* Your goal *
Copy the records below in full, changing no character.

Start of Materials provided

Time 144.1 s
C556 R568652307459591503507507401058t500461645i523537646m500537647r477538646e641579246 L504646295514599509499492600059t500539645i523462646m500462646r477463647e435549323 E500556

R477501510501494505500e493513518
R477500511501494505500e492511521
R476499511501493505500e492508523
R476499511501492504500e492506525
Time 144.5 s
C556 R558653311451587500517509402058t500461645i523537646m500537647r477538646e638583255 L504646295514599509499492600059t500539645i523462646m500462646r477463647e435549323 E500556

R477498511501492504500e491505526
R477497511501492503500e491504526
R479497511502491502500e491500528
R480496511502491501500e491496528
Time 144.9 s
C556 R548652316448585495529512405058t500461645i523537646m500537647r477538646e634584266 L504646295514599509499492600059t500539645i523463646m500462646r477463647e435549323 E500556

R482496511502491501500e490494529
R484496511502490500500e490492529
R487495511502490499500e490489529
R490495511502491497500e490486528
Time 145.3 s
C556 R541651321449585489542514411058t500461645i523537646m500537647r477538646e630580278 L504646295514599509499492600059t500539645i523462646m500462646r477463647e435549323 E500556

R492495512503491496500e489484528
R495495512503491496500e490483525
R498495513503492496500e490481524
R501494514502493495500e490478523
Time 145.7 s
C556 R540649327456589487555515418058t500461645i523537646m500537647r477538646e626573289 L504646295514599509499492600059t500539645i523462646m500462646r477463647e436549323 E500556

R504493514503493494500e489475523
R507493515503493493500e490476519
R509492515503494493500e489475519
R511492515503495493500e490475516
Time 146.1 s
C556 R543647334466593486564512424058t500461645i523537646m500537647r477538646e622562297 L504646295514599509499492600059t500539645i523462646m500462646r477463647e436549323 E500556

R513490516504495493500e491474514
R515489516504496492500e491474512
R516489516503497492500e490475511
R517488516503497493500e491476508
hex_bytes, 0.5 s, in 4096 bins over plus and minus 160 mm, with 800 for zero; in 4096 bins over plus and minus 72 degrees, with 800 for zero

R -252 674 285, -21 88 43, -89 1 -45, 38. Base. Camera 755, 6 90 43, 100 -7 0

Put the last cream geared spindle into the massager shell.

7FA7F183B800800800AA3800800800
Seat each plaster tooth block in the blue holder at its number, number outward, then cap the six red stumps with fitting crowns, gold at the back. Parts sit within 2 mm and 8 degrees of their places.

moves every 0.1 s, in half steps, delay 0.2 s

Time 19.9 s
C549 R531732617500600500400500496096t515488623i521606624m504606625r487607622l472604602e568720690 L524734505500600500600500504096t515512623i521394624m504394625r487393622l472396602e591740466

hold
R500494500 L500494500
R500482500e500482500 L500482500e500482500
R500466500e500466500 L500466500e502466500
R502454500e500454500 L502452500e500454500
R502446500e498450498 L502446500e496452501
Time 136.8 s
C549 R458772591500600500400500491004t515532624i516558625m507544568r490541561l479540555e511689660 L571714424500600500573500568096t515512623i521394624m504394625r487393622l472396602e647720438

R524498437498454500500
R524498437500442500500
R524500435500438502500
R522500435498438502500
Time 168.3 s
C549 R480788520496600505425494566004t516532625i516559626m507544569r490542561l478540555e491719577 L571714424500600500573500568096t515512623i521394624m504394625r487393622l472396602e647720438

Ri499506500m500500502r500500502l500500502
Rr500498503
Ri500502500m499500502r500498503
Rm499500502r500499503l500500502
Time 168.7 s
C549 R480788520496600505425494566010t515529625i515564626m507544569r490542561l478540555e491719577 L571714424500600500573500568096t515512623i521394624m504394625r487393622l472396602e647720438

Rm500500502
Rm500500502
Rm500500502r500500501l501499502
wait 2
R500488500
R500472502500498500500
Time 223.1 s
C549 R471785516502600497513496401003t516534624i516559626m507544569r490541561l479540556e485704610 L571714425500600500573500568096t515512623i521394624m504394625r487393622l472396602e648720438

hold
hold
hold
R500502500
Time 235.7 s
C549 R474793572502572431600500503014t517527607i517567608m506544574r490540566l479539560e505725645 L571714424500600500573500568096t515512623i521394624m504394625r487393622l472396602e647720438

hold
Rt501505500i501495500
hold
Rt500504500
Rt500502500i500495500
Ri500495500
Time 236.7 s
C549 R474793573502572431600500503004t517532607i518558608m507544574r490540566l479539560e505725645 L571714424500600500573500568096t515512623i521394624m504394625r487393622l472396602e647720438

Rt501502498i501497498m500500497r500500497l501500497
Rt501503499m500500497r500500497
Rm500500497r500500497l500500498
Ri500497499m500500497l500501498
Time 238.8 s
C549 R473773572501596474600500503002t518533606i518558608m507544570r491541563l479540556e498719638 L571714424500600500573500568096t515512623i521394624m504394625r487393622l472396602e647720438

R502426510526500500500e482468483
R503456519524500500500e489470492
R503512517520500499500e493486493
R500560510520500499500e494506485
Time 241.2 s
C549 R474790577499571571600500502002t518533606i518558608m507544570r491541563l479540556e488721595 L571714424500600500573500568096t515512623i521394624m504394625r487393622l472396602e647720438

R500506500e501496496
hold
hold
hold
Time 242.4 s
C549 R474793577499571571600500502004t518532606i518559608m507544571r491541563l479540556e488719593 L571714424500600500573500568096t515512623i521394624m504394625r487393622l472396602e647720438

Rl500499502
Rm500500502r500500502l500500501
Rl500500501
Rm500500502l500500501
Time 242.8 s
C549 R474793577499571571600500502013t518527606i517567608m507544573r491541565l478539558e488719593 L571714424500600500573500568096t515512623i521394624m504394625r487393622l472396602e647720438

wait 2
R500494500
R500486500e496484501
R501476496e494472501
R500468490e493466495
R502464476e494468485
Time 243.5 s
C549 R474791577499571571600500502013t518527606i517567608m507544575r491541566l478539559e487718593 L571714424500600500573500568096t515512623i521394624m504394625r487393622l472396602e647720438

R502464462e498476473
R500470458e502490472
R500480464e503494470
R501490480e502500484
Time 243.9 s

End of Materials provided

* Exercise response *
Time 144.1 s
C556 R568652307459591503507507401058t500461645i523537646m500537647r477538646e641579246 L504646295514599509499492600059t500539645i523462646m500462646r477463647e435549323 E500556

R477501510501494505500e493513518
R477500511501494505500e492511521
R476499511501493505500e492508523
R476499511501492504500e492506525
Time 144.5 s
C556 R558653311451587500517509402058t500461645i523537646m500537647r477538646e638583255 L504646295514599509499492600059t500539645i523462646m500462646r477463647e435549323 E500556

R477498511501492504500e491505526
R477497511501492503500e491504526
R479497511502491502500e491500528
R480496511502491501500e491496528
Time 144.9 s
C556 R548652316448585495529512405058t500461645i523537646m500537647r477538646e634584266 L504646295514599509499492600059t500539645i523463646m500462646r477463647e435549323 E500556

R482496511502491501500e490494529
R484496511502490500500e490492529
R487495511502490499500e490489529
R490495511502491497500e490486528
Time 145.3 s
C556 R541651321449585489542514411058t500461645i523537646m500537647r477538646e630580278 L504646295514599509499492600059t500539645i523462646m500462646r477463647e435549323 E500556

R492495512503491496500e489484528
R495495512503491496500e490483525
R498495513503492496500e490481524
R501494514502493495500e490478523
Time 145.7 s
C556 R540649327456589487555515418058t500461645i523537646m500537647r477538646e626573289 L504646295514599509499492600059t500539645i523462646m500462646r477463647e436549323 E500556

R504493514503493494500e489475523
R507493515503493493500e490476519
R509492515503494493500e489475519
R511492515503495493500e490475516
Time 146.1 s
C556 R543647334466593486564512424058t500461645i523537646m500537647r477538646e622562297 L504646295514599509499492600059t500539645i523462646m500462646r477463647e436549323 E500556

R513490516504495493500e491474514
R515489516504496492500e491474512
R516489516503497492500e490475511
R517488516503497493500e491476508
hex_bytes, 0.5 s, in 4096 bins over plus and minus 160 mm, with 800 for zero; in 4096 bins over plus and minus 72 degrees, with 800 for zero

R -252 674 285, -21 88 43, -89 1 -45, 38. Base. Camera 755, 6 90 43, 100 -7 0

Put the last cream geared spindle into the massager shell.

7FA7F183B800800800AA3800800800
Seat each plaster tooth block in the blue holder at its number, number outward, then cap the six red stumps with fitting crowns, gold at the back. Parts sit within 2 mm and 8 degrees of their places.

moves every 0.1 s, in half steps, delay 0.2 s

Time 19.9 s
C549 R531732617500600500400500496096t515488623i521606624m504606625r487607622l472604602e568720690 L524734505500600500600500504096t515512623i521394624m504394625r487393622l472396602e591740466

hold
R500494500 L500494500
R500482500e500482500 L500482500e500482500
R500466500e500466500 L500466500e502466500
R502454500e500454500 L502452500e500454500
R502446500e498450498 L502446500e496452501
Time 136.8 s
C549 R458772591500600500400500491004t515532624i516558625m507544568r490541561l479540555e511689660 L571714424500600500573500568096t515512623i521394624m504394625r487393622l472396602e647720438

R524498437498454500500
R524498437500442500500
R524500435500438502500
R522500435498438502500
Time 168.3 s
C549 R480788520496600505425494566004t516532625i516559626m507544569r490542561l478540555e491719577 L571714424500600500573500568096t515512623i521394624m504394625r487393622l472396602e647720438

Ri499506500m500500502r500500502l500500502
Rr500498503
Ri500502500m499500502r500498503
Rm499500502r500499503l500500502
Time 168.7 s
C549 R480788520496600505425494566010t515529625i515564626m507544569r490542561l478540555e491719577 L571714424500600500573500568096t515512623i521394624m504394625r487393622l472396602e647720438

Rm500500502
Rm500500502
Rm500500502r500500501l501499502
wait 2
R500488500
R500472502500498500500
Time 223.1 s
C549 R471785516502600497513496401003t516534624i516559626m507544569r490541561l479540556e485704610 L571714425500600500573500568096t515512623i521394624m504394625r487393622l472396602e648720438

hold
hold
hold
R500502500
Time 235.7 s
C549 R474793572502572431600500503014t517527607i517567608m506544574r490540566l479539560e505725645 L571714424500600500573500568096t515512623i521394624m504394625r487393622l472396602e647720438

hold
Rt501505500i501495500
hold
Rt500504500
Rt500502500i500495500
Ri500495500
Time 236.7 s
C549 R474793573502572431600500503004t517532607i518558608m507544574r490540566l479539560e505725645 L571714424500600500573500568096t515512623i521394624m504394625r487393622l472396602e647720438

Rt501502498i501497498m500500497r500500497l501500497
Rt501503499m500500497r500500497
Rm500500497r500500497l500500498
Ri500497499m500500497l500501498
Time 238.8 s
C549 R473773572501596474600500503002t518533606i518558608m507544570r491541563l479540556e498719638 L571714424500600500573500568096t515512623i521394624m504394625r487393622l472396602e647720438

R502426510526500500500e482468483
R503456519524500500500e489470492
R503512517520500499500e493486493
R500560510520500499500e494506485
Time 241.2 s
C549 R474790577499571571600500502002t518533606i518558608m507544570r491541563l479540556e488721595 L571714424500600500573500568096t515512623i521394624m504394625r487393622l472396602e647720438

R500506500e501496496
hold
hold
hold
Time 242.4 s
C549 R474793577499571571600500502004t518532606i518559608m507544571r491541563l479540556e488719593 L571714424500600500573500568096t515512623i521394624m504394625r487393622l472396602e647720438

Rl500499502
Rm500500502r500500502l500500501
Rl500500501
Rm500500502l500500501
Time 242.8 s
C549 R474793577499571571600500502013t518527606i517567608m507544573r491541565l478539558e488719593 L571714424500600500573500568096t515512623i521394624m504394625r487393622l472396602e647720438

wait 2
R500494500
R500486500e496484501
R501476496e494472501
R500468490e493466495
R502464476e494468485
Time 243.5 s
C549 R474791577499571571600500502013t518527606i517567608m507544575r491541566l478539559e487718593 L571714424500600500573500568096t515512623i521394624m504394625r487393622l472396602e647720438

R502464462e498476473
R500470458e502490472
R500480464e503494470
R501490480e502500484
Time 243.9 s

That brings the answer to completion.